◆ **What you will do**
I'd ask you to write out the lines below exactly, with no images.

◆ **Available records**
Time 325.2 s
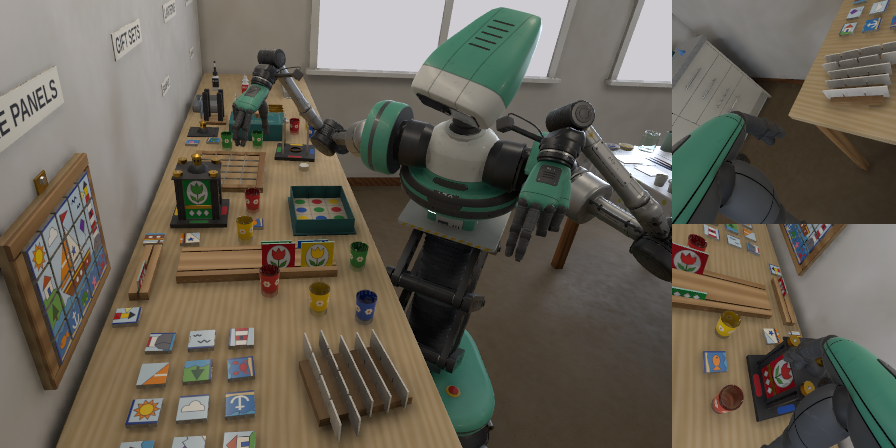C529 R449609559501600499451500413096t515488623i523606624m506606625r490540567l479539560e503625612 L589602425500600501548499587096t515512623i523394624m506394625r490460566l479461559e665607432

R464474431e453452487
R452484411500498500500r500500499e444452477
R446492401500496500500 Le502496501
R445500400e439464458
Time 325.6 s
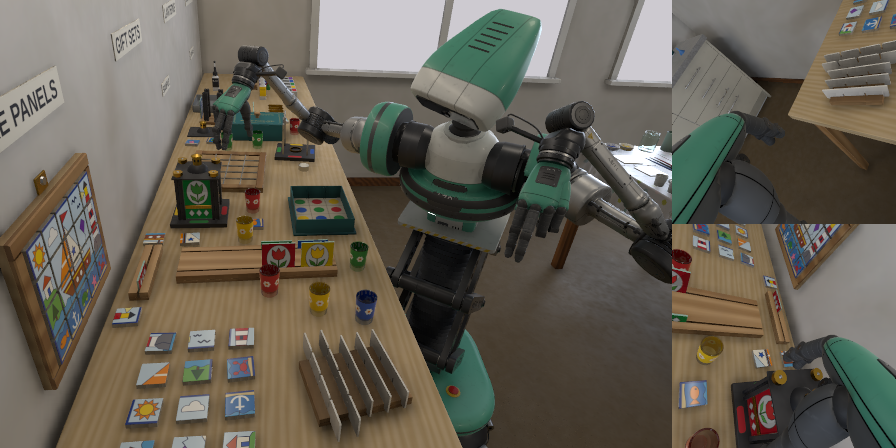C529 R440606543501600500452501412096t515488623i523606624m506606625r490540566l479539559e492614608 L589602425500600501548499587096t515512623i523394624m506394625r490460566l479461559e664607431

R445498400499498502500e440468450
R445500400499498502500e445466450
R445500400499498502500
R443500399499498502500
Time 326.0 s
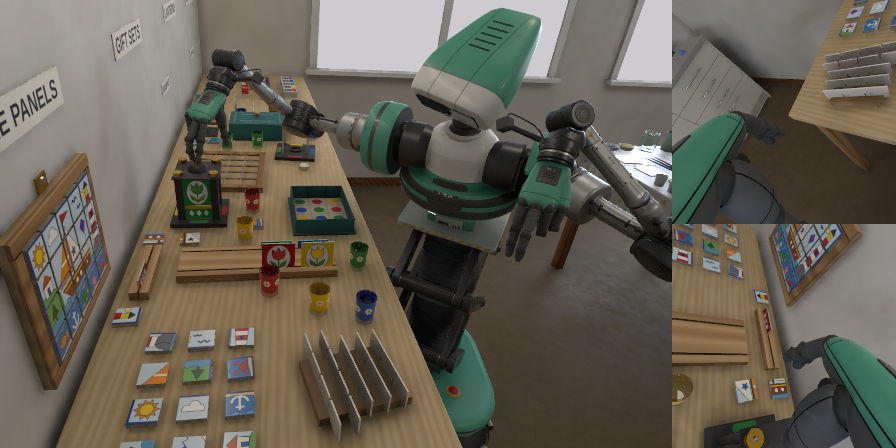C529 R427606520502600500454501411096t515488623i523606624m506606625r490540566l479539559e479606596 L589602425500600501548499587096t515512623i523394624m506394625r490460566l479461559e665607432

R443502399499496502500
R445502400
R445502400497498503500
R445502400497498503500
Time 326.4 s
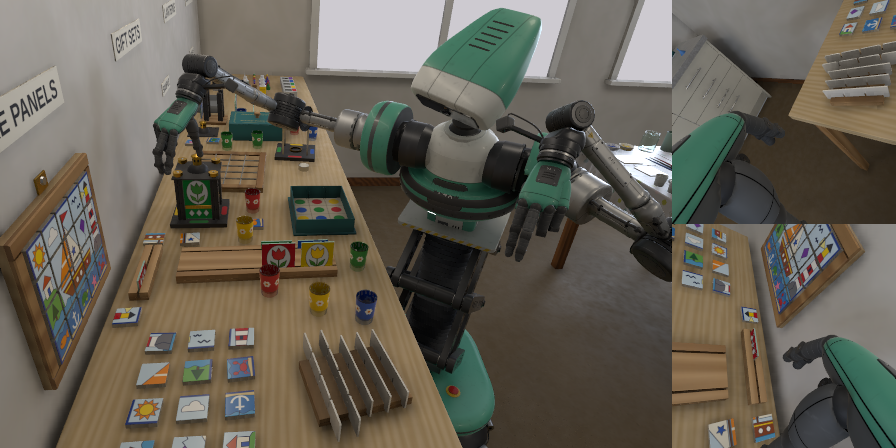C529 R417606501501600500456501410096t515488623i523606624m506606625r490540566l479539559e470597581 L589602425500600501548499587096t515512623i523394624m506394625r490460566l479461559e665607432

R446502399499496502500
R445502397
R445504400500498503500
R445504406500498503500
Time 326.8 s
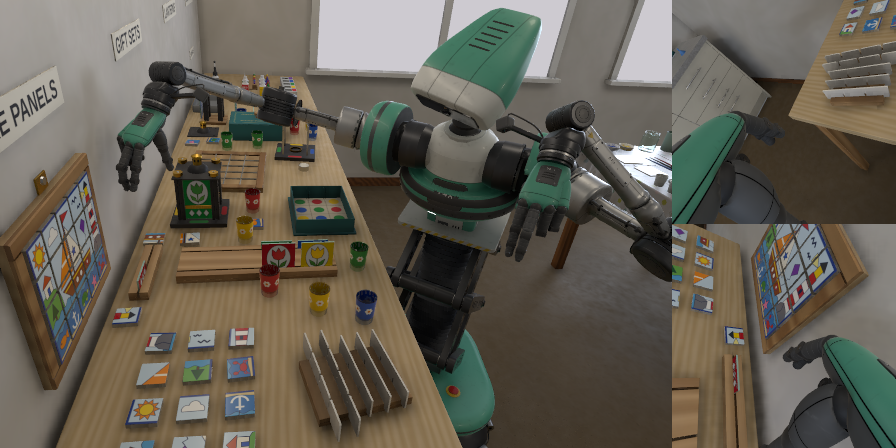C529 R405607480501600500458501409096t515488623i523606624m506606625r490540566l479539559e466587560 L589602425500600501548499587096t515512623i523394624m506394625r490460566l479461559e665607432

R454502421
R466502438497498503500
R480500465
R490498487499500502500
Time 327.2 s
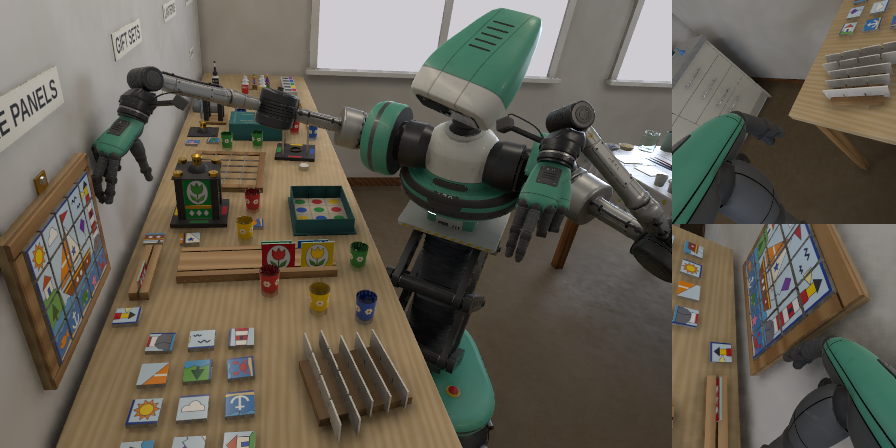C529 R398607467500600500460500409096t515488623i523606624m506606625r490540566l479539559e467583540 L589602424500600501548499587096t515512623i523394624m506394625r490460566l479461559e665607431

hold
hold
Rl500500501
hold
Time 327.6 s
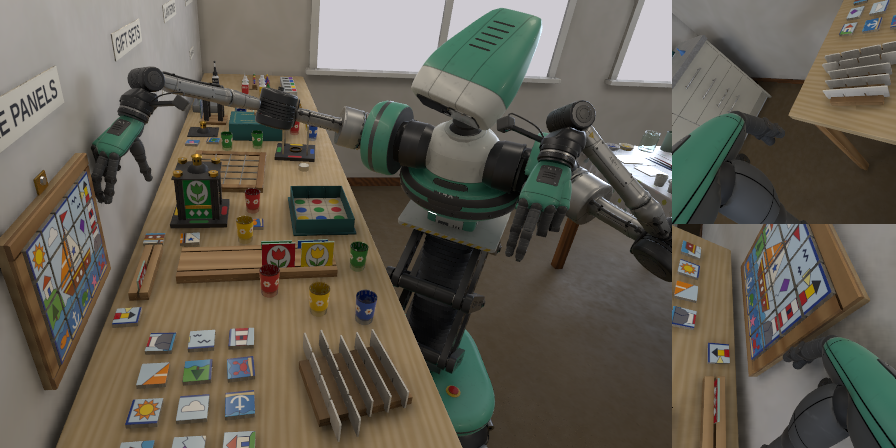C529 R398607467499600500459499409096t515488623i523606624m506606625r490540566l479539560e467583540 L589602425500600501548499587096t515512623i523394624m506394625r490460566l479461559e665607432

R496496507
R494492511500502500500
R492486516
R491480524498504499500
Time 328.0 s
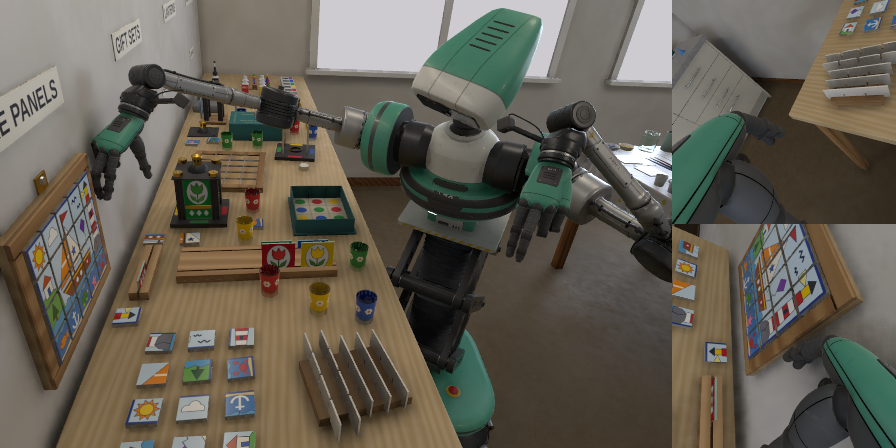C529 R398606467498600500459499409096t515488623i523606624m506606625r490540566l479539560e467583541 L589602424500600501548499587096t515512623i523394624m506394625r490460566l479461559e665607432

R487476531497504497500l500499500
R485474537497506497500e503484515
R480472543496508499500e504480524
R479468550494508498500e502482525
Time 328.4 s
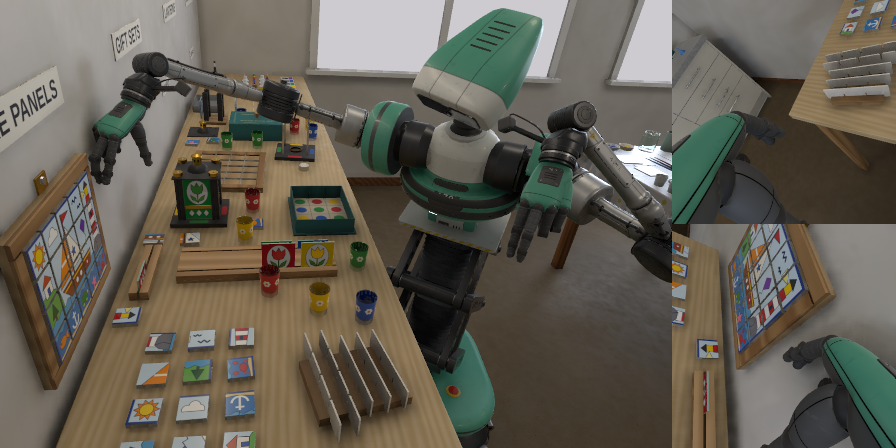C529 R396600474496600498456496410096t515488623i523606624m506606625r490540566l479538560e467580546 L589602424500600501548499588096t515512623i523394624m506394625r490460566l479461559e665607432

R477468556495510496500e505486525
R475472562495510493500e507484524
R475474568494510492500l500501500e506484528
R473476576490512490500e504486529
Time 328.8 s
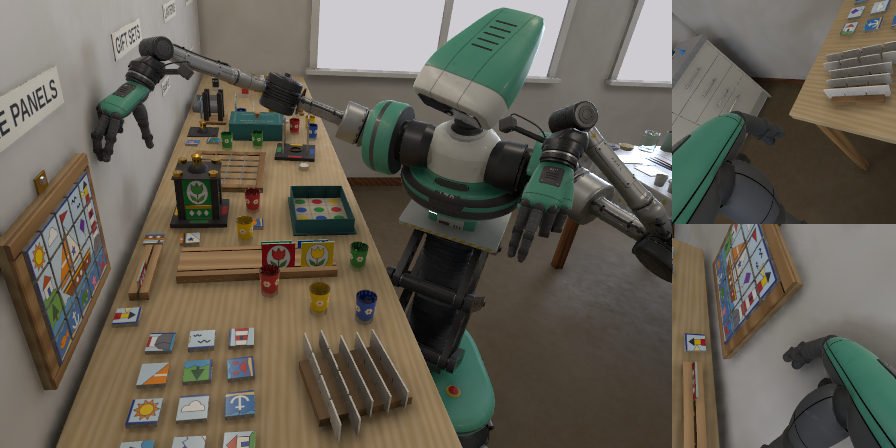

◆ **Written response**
Time 325.2 s
C529 R449609559501600499451500413096t515488623i523606624m506606625r490540567l479539560e503625612 L589602425500600501548499587096t515512623i523394624m506394625r490460566l479461559e665607432

R464474431e453452487
R452484411500498500500r500500499e444452477
R446492401500496500500 Le502496501
R445500400e439464458
Time 325.6 s
C529 R440606543501600500452501412096t515488623i523606624m506606625r490540566l479539559e492614608 L589602425500600501548499587096t515512623i523394624m506394625r490460566l479461559e664607431

R445498400499498502500e440468450
R445500400499498502500e445466450
R445500400499498502500
R443500399499498502500
Time 326.0 s
C529 R427606520502600500454501411096t515488623i523606624m506606625r490540566l479539559e479606596 L589602425500600501548499587096t515512623i523394624m506394625r490460566l479461559e665607432

R443502399499496502500
R445502400
R445502400497498503500
R445502400497498503500
Time 326.4 s
C529 R417606501501600500456501410096t515488623i523606624m506606625r490540566l479539559e470597581 L589602425500600501548499587096t515512623i523394624m506394625r490460566l479461559e665607432

R446502399499496502500
R445502397
R445504400500498503500
R445504406500498503500
Time 326.8 s
C529 R405607480501600500458501409096t515488623i523606624m506606625r490540566l479539559e466587560 L589602425500600501548499587096t515512623i523394624m506394625r490460566l479461559e665607432

R454502421
R466502438497498503500
R480500465
R490498487499500502500
Time 327.2 s
C529 R398607467500600500460500409096t515488623i523606624m506606625r490540566l479539559e467583540 L589602424500600501548499587096t515512623i523394624m506394625r490460566l479461559e665607431

hold
hold
Rl500500501
hold
Time 327.6 s
C529 R398607467499600500459499409096t515488623i523606624m506606625r490540566l479539560e467583540 L589602425500600501548499587096t515512623i523394624m506394625r490460566l479461559e665607432

R496496507
R494492511500502500500
R492486516
R491480524498504499500
Time 328.0 s
C529 R398606467498600500459499409096t515488623i523606624m506606625r490540566l479539560e467583541 L589602424500600501548499587096t515512623i523394624m506394625r490460566l479461559e665607432

R487476531497504497500l500499500
R485474537497506497500e503484515
R480472543496508499500e504480524
R479468550494508498500e502482525
Time 328.4 s
C529 R396600474496600498456496410096t515488623i523606624m506606625r490540566l479538560e467580546 L589602424500600501548499588096t515512623i523394624m506394625r490460566l479461559e665607432

R477468556495510496500e505486525
R475472562495510493500e507484524
R475474568494510492500l500501500e506484528
R473476576490512490500e504486529
Time 328.8 s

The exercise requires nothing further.